Тут она смотрит на меня своими темно-голубыми глазами и видит меня ребенком: я играю внутри камня, воображаю, что дикие цветы - гамбургеры, и готовлю их на маленьком камне, похожем на очаг.
Ей эта история никогда не надоедает. Она слышала ее раз тридцать или сорок и всегда просит рассказать снова.
Ей это очень важно.
Я думаю, для нее эта история - дверь Христофора Колумба, через которую она открывает своего отца, маленького, как она сама.
Капрал
Когда-то мне грезилось стать генералом. Это было в Такоме в самые первые годы Второй мировой, когда я был еще ребенком и ходил в начальную школу. Там объявили грандиозный сбор макулатуры, блистательно оформленный, как военная карьера.
Это было здорово и примерно вот так: приносишь пятьдесят фунтов бумаги и становишься рядовым, семьдесят пять фунтов стоят капральских лычек, сто фунтов - сержант, после чего фунты бумаги взлетают по спирали вверх, пока не становишься генералом.
Наверное, для генерала нужно было притащить тонну бумаги, а может, и всего тысячу фунтов. Не помню я точного количества, но в самом начале это казалось так просто - собери сколько нужно макулатуры, и станешь генералом.
Для начала я собрал всю бесхозную бумагу, что невинно валялась по дому. Получилось три или четыре фунта. Должен признаться: я был несколько разочарован. Не знаю, откуда у меня взялось представление, что наш дом просто ломится от макулатуры. Мне казалось, что она повсюду. Интересный сюрприз: оказывается, бумага обманчива.
Но я не падал духом. Собрал всю волю в кулак и отправился по соседям, спрашивая, не валяются ли у них где-нибудь газеты или журналы, которые не жалко отдать на хорошее дело, чтобы мы выиграли войну и навсегда победили зло.

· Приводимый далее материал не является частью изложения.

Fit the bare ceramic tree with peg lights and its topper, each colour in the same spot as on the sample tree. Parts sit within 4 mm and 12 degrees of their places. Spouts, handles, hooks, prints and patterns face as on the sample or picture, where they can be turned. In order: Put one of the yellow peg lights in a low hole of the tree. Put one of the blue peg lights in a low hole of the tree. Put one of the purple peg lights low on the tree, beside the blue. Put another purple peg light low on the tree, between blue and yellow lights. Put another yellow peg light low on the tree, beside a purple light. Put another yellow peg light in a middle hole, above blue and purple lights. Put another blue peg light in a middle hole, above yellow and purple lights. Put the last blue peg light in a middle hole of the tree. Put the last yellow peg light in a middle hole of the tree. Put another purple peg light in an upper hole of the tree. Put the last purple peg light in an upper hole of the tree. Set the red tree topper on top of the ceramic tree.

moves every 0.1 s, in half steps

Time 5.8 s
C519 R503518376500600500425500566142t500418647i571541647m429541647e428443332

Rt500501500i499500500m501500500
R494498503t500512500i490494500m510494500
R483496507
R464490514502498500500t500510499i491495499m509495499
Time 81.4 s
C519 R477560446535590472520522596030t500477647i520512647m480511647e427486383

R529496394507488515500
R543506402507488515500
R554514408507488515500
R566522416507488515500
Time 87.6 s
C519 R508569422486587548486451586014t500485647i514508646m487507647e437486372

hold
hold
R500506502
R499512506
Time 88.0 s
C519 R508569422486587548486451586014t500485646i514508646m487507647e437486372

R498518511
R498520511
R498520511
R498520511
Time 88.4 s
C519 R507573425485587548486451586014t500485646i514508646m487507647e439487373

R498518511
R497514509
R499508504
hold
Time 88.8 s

Одна старушка терпеливо выслушала всю мою речь и отдала номер журнала "Лайф", который только что закончила читать. Дверь она закрыла, когда я еще стоял перед ней, оторопело глядя на журнал в руке. Бумага была еще теплой.
В следующем доме никакой макулатуры не было - даже драного конверта. Меня опередил другой мальчишка.
В следующем дома никого не было.
Так продолжалось неделю - одна дверь за другой, дом за домом, квартал за кварталом, пока, наконец, у меня не скопилось достаточно бумаги, чтобы стать рядовым.
Я приволок эту чертову нашивку рядового домой на самом что ни на есть дне кармана. У нас в квартале уже были макулатурные офицеры - лейтенанты и капитаны. Я даже не стал заморачиваться и пришивать лычки себе на курточку. Просто закинул нашивку в ящик комода и прикрыл носками.
Следующие несколько дней я цинично охотился за макулатурой, и мне повезло: у кого-то в подвале оказалась средней величины кипа журналов "Колльерс". Ее хватило на капральские нашивки, тоже немедленно попавшие под носки, к лычкам рядового.
Те из мальчишек, кто носил лучшую одежду, имел много карманных денег и каждый день обедал горячим, были уже генералами. Они знали, где есть много журналов, а у их родителей были машины. Они по-военному вышагивали на школьной площадке и по дороге домой.
Вскоре после этого - примерно, на следующий день - я положил конец своей славной военной карьере и вступил в макулатурные тени Америки, где уже не бывает иллюзий, а облом - это неоплаченный чек, двойка в дневнике, письмо, которым заканчивается любовь, и еще слова, что ранят людей, когда те их читают.
Бумажная пыль
Сегодня вечером меня слегка гнетут чувства, для которых нет слов, и события, которые следует объяснять скорее в измерениях бумажной пыли, а не слов.
Я обследовал полуошметки своего детства. Куски далекой жизни без формы и смысла. То, что просто случилось, - как бумажная пыль.
Полная история Германии и Японии
Несколько лет назад (во Вторую мировую войну) я жил в мотеле по соседству со складом "Свифта" - красивое слово для обозначения скотобойни.
Там убивали свиней, час за часом, день за днем, неделю за неделей, месяц за месяцем, весна оборачивалась летом, а лето - осенью, им резали глотки, а потом следовала пронзительная жалоба, будто в мусорном баке включили оперную пластинку.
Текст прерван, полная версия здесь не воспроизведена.